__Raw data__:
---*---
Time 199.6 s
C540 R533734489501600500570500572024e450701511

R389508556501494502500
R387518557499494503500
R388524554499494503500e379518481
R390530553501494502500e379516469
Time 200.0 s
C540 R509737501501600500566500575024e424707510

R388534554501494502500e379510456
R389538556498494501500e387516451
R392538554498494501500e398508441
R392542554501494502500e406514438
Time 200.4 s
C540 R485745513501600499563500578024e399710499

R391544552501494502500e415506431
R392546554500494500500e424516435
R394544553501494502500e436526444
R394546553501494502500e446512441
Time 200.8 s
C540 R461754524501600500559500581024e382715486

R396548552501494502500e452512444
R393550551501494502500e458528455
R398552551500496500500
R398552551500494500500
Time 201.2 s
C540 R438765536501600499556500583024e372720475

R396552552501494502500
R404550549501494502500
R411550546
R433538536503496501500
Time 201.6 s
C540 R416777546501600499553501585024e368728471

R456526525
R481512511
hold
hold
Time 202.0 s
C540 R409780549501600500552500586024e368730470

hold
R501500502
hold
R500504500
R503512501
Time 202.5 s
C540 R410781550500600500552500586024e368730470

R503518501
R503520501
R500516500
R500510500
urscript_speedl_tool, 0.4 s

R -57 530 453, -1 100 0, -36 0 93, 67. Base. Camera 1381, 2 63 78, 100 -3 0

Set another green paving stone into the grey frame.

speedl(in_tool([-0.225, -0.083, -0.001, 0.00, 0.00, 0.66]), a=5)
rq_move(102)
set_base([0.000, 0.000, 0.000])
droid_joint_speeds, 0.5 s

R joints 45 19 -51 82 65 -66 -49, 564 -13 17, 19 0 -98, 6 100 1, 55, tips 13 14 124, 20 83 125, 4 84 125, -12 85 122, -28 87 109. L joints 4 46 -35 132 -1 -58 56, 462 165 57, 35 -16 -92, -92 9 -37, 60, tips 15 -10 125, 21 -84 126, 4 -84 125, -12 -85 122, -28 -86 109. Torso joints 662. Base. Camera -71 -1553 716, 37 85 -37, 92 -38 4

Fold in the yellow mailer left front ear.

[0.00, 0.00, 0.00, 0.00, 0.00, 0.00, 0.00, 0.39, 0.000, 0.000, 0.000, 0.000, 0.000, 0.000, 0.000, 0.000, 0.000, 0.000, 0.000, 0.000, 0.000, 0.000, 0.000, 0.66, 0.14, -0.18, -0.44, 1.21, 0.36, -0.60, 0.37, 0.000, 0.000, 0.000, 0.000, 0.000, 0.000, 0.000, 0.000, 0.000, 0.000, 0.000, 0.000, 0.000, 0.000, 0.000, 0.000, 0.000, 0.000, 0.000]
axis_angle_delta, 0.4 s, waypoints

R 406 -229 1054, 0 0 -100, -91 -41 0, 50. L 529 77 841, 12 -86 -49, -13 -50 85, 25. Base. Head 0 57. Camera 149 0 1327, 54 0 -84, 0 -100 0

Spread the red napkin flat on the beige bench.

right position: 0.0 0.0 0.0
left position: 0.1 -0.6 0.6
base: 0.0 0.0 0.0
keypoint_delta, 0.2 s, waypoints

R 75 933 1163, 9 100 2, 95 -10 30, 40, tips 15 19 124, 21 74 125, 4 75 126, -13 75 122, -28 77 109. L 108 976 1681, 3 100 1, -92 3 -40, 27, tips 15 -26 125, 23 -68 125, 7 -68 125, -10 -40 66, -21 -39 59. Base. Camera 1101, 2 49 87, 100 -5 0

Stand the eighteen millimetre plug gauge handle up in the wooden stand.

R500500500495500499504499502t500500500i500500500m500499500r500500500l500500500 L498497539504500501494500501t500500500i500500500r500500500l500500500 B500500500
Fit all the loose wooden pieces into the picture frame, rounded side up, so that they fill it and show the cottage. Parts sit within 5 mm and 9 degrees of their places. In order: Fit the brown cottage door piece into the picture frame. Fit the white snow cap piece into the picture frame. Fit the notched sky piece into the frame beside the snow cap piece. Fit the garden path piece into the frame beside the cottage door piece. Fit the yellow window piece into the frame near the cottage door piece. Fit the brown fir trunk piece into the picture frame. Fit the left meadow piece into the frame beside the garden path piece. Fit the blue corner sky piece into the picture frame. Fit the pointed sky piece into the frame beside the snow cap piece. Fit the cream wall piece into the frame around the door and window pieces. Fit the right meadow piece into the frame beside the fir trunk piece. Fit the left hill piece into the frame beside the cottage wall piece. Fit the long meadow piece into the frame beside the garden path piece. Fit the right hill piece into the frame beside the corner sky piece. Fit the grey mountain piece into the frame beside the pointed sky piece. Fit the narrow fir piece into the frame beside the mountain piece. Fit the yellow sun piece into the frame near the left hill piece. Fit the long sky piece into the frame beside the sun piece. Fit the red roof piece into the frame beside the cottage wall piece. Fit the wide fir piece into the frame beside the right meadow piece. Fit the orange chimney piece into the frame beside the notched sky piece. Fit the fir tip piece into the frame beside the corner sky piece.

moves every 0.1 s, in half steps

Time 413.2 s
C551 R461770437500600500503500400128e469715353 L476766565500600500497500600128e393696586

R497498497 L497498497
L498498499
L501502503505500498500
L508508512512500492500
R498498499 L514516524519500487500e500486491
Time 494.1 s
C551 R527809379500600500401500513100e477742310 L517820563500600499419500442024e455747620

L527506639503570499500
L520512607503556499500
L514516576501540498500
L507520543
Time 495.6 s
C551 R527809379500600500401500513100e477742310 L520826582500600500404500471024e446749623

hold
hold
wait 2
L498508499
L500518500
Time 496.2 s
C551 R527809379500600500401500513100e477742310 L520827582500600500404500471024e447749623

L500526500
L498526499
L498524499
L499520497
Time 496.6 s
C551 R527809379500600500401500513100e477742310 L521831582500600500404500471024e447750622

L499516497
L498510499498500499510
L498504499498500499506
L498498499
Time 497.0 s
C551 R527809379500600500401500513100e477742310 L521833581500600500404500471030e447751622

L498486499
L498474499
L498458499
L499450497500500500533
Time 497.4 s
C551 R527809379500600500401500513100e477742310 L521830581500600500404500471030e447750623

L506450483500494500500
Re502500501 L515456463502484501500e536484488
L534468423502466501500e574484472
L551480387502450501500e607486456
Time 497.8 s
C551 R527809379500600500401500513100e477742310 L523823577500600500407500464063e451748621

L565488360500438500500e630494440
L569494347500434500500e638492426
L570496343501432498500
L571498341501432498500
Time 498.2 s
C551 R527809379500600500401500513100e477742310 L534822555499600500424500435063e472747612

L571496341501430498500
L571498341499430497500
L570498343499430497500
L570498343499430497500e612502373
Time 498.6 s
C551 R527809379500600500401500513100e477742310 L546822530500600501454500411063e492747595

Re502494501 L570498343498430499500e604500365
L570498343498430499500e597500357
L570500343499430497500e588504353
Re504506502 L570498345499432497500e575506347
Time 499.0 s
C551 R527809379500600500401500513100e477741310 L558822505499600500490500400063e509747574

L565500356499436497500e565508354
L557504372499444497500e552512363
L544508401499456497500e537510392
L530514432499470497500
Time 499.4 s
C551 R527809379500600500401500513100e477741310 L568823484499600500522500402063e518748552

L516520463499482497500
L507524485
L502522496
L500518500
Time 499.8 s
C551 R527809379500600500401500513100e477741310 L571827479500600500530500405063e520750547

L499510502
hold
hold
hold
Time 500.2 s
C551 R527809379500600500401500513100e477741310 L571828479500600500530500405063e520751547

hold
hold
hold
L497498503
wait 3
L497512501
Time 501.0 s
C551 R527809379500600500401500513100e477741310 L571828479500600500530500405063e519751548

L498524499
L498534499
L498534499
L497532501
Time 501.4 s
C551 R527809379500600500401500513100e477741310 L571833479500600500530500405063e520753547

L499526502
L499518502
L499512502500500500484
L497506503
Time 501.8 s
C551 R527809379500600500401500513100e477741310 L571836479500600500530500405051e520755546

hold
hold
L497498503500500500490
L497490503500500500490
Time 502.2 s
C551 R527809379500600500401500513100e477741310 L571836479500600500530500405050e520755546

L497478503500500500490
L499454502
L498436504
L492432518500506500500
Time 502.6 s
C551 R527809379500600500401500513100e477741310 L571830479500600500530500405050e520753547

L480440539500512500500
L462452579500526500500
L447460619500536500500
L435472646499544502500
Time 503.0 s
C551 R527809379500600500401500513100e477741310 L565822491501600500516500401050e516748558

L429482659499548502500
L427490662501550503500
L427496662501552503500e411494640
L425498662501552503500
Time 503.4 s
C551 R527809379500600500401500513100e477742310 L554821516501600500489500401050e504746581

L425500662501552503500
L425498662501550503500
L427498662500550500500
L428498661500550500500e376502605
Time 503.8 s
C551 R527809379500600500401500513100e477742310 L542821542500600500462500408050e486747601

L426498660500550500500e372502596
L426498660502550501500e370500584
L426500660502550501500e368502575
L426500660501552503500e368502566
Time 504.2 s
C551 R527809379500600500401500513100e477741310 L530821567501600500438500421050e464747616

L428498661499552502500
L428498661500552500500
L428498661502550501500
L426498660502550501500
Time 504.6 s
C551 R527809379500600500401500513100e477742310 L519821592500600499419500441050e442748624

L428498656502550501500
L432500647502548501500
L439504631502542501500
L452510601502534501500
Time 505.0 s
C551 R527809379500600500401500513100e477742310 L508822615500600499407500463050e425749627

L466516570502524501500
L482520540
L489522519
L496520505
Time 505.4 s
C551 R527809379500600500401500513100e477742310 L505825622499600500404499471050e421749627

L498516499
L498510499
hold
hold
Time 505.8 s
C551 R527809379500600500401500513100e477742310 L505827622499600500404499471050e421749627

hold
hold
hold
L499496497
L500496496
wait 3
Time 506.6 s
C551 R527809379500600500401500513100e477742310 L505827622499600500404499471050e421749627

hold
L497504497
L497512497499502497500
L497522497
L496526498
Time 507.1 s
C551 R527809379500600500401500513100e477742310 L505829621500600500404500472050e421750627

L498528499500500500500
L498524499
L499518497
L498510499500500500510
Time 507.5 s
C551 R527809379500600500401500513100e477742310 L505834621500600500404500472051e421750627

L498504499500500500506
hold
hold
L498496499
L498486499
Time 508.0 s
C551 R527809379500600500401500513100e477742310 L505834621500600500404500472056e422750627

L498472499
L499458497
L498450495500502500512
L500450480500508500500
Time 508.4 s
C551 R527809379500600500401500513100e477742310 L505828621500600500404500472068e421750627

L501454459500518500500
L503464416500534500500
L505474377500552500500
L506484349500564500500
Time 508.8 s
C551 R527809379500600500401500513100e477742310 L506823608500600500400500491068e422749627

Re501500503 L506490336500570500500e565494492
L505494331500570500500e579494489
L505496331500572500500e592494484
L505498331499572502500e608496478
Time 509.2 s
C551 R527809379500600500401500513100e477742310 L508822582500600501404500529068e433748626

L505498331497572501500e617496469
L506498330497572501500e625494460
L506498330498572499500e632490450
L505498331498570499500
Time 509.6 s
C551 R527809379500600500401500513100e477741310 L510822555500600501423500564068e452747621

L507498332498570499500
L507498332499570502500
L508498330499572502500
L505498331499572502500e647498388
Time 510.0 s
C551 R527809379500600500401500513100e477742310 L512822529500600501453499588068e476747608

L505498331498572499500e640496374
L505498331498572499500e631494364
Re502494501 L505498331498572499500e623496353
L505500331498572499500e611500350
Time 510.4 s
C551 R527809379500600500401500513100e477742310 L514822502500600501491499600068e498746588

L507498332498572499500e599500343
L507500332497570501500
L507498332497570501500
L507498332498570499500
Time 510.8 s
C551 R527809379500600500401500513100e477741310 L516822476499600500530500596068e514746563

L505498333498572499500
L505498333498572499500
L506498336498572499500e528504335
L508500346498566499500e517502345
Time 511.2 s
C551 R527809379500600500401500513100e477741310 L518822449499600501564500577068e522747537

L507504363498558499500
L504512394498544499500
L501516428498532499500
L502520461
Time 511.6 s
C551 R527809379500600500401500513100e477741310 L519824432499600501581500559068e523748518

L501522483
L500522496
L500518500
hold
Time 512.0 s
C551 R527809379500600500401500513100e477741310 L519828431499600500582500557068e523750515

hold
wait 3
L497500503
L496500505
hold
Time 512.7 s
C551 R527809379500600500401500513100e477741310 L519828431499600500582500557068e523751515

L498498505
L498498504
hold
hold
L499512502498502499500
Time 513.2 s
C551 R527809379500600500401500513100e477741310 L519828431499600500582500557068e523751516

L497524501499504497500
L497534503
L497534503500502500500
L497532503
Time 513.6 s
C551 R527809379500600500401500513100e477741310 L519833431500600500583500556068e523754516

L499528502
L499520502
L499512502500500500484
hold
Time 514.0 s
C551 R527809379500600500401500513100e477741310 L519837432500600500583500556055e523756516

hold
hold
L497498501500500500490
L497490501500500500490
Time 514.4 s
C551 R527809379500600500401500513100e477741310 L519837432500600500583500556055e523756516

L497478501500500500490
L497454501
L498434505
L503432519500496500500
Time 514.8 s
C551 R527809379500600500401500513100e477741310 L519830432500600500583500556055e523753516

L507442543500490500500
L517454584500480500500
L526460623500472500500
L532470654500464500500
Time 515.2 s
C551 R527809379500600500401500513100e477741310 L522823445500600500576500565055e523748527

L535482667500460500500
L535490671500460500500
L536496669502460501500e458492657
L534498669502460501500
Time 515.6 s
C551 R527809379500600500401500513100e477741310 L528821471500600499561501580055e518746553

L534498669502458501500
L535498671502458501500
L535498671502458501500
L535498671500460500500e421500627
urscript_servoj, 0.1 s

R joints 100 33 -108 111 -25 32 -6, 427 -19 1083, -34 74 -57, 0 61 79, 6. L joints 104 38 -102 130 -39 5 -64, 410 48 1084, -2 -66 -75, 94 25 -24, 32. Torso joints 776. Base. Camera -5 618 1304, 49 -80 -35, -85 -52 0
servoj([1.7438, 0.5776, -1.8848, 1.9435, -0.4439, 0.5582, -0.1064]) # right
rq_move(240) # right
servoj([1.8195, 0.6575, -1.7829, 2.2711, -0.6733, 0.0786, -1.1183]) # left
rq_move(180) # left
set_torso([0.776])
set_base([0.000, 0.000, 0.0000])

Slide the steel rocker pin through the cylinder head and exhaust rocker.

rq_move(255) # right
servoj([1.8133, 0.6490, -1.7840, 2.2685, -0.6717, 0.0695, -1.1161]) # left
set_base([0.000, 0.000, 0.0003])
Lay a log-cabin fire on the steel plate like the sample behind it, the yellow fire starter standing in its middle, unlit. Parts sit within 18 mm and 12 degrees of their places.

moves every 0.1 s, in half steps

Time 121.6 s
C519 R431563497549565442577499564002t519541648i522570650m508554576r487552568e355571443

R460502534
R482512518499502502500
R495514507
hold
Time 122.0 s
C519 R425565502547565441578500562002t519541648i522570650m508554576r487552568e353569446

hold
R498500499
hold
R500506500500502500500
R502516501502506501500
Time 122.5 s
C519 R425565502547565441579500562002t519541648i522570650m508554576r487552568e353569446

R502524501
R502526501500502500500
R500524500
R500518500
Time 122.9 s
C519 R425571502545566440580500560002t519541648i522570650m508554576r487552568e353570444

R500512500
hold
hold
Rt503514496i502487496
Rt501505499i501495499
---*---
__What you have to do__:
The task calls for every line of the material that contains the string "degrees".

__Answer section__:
Fit all the loose wooden pieces into the picture frame, rounded side up, so that they fill it and show the cottage. Parts sit within 5 mm and 9 degrees of their places. In order: Fit the brown cottage door piece into the picture frame. Fit the white snow cap piece into the picture frame. Fit the notched sky piece into the frame beside the snow cap piece. Fit the garden path piece into the frame beside the cottage door piece. Fit the yellow window piece into the frame near the cottage door piece. Fit the brown fir trunk piece into the picture frame. Fit the left meadow piece into the frame beside the garden path piece. Fit the blue corner sky piece into the picture frame. Fit the pointed sky piece into the frame beside the snow cap piece. Fit the cream wall piece into the frame around the door and window pieces. Fit the right meadow piece into the frame beside the fir trunk piece. Fit the left hill piece into the frame beside the cottage wall piece. Fit the long meadow piece into the frame beside the garden path piece. Fit the right hill piece into the frame beside the corner sky piece. Fit the grey mountain piece into the frame beside the pointed sky piece. Fit the narrow fir piece into the frame beside the mountain piece. Fit the yellow sun piece into the frame near the left hill piece. Fit the long sky piece into the frame beside the sun piece. Fit the red roof piece into the frame beside the cottage wall piece. Fit the wide fir piece into the frame beside the right meadow piece. Fit the orange chimney piece into the frame beside the notched sky piece. Fit the fir tip piece into the frame beside the corner sky piece.
Lay a log-cabin fire on the steel plate like the sample behind it, the yellow fire starter standing in its middle, unlit. Parts sit within 18 mm and 12 degrees of their places.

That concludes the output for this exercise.